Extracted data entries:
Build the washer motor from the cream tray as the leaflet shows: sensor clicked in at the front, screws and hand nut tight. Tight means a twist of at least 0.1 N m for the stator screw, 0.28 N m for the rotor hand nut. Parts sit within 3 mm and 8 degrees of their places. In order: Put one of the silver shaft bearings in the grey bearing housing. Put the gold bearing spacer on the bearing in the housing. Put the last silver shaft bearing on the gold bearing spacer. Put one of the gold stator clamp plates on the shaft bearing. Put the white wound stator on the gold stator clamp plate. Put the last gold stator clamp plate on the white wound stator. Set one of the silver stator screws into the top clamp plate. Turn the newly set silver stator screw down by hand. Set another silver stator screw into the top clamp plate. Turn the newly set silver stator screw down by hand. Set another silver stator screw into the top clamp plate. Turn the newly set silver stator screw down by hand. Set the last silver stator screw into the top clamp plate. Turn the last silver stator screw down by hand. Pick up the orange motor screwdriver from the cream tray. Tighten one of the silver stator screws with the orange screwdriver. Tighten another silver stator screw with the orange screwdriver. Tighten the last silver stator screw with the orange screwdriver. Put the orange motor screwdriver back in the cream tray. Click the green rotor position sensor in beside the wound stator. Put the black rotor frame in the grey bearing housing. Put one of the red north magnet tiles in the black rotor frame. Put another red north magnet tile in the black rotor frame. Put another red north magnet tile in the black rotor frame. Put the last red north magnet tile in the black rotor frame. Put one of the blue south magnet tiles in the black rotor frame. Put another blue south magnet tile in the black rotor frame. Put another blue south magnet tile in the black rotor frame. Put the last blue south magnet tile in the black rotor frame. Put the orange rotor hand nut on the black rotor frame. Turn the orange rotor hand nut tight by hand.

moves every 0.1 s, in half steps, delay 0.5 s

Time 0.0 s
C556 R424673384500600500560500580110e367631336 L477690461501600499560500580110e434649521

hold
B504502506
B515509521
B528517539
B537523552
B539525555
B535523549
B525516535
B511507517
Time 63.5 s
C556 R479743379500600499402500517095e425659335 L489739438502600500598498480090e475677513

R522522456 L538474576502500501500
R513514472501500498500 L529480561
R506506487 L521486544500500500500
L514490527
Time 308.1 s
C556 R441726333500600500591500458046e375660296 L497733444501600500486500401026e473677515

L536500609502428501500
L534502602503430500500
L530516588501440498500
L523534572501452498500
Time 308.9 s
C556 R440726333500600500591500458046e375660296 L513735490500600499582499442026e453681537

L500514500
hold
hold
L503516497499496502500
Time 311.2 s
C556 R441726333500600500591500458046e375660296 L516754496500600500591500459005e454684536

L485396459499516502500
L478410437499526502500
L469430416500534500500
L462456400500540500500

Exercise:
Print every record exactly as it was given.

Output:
Build the washer motor from the cream tray as the leaflet shows: sensor clicked in at the front, screws and hand nut tight. Tight means a twist of at least 0.1 N m for the stator screw, 0.28 N m for the rotor hand nut. Parts sit within 3 mm and 8 degrees of their places. In order: Put one of the silver shaft bearings in the grey bearing housing. Put the gold bearing spacer on the bearing in the housing. Put the last silver shaft bearing on the gold bearing spacer. Put one of the gold stator clamp plates on the shaft bearing. Put the white wound stator on the gold stator clamp plate. Put the last gold stator clamp plate on the white wound stator. Set one of the silver stator screws into the top clamp plate. Turn the newly set silver stator screw down by hand. Set another silver stator screw into the top clamp plate. Turn the newly set silver stator screw down by hand. Set another silver stator screw into the top clamp plate. Turn the newly set silver stator screw down by hand. Set the last silver stator screw into the top clamp plate. Turn the last silver stator screw down by hand. Pick up the orange motor screwdriver from the cream tray. Tighten one of the silver stator screws with the orange screwdriver. Tighten another silver stator screw with the orange screwdriver. Tighten the last silver stator screw with the orange screwdriver. Put the orange motor screwdriver back in the cream tray. Click the green rotor position sensor in beside the wound stator. Put the black rotor frame in the grey bearing housing. Put one of the red north magnet tiles in the black rotor frame. Put another red north magnet tile in the black rotor frame. Put another red north magnet tile in the black rotor frame. Put the last red north magnet tile in the black rotor frame. Put one of the blue south magnet tiles in the black rotor frame. Put another blue south magnet tile in the black rotor frame. Put another blue south magnet tile in the black rotor frame. Put the last blue south magnet tile in the black rotor frame. Put the orange rotor hand nut on the black rotor frame. Turn the orange rotor hand nut tight by hand.

moves every 0.1 s, in half steps, delay 0.5 s

Time 0.0 s
C556 R424673384500600500560500580110e367631336 L477690461501600499560500580110e434649521

hold
B504502506
B515509521
B528517539
B537523552
B539525555
B535523549
B525516535
B511507517
Time 63.5 s
C556 R479743379500600499402500517095e425659335 L489739438502600500598498480090e475677513

R522522456 L538474576502500501500
R513514472501500498500 L529480561
R506506487 L521486544500500500500
L514490527
Time 308.1 s
C556 R441726333500600500591500458046e375660296 L497733444501600500486500401026e473677515

L536500609502428501500
L534502602503430500500
L530516588501440498500
L523534572501452498500
Time 308.9 s
C556 R440726333500600500591500458046e375660296 L513735490500600499582499442026e453681537

L500514500
hold
hold
L503516497499496502500
Time 311.2 s
C556 R441726333500600500591500458046e375660296 L516754496500600500591500459005e454684536

L485396459499516502500
L478410437499526502500
L469430416500534500500
L462456400500540500500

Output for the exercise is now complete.